Flavio Volpe, president of the Automotive Parts Manufacturers’ Association, has been the most vocal critic. “We have to remain vigilant so that this doesn’t become a permanent foothold,” he told BNN Bloomberg on the day the deal was announced. In a separate interview with the Globe and Mail, Volpe warned: “This is not the global south where you dump product. If you want to be a partner and be a part of it, then you’re going to have to grind it out like everybody else.”

Others see the deal as a necessary corrective. “The federal government can leverage the China deal with complementary measures aimed at bringing in more affordable EVs from other carmakers,” wrote Trevor Melanson of Clean Energy Canada, arguing the quota could drive down EV prices across the board — not just for Chinese brands.

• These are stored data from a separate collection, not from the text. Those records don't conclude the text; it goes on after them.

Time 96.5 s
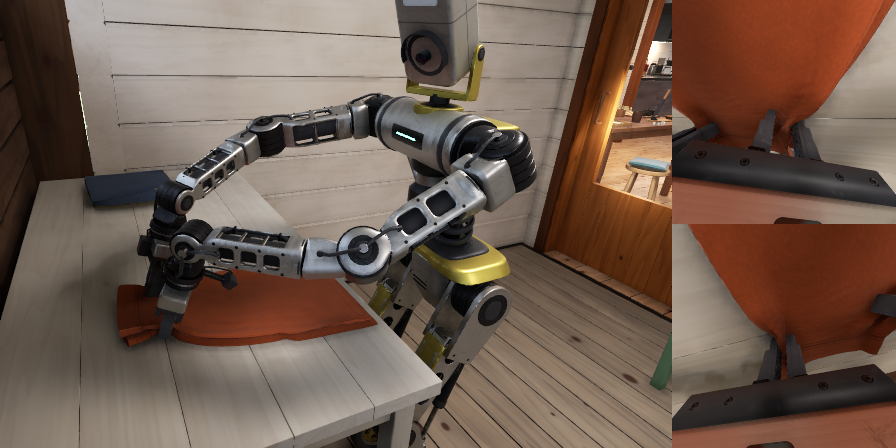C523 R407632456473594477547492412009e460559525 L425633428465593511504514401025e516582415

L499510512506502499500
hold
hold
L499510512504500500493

A shrinking market, a widening door

The Chinese brands are arriving into a Canadian EV market that has been contracting. Sales fell 25 per cent in 2025 and dropped another 37 per cent in January 2026, pushing EV market share down to just four per cent. The combination of high sticker prices and the withdrawal of provincial incentives has left a gap that Chinese manufacturers — whose vehicles are typically priced $10,000 to $15,000 below comparable Western models — are eager to fill.

The quota’s first 24,500 slots will be allocated by August. With at least four brands now racing to get certified and set up retail networks, the question is no longer whether Chinese EVs will arrive in Canada. It is how many will be here by Christmas.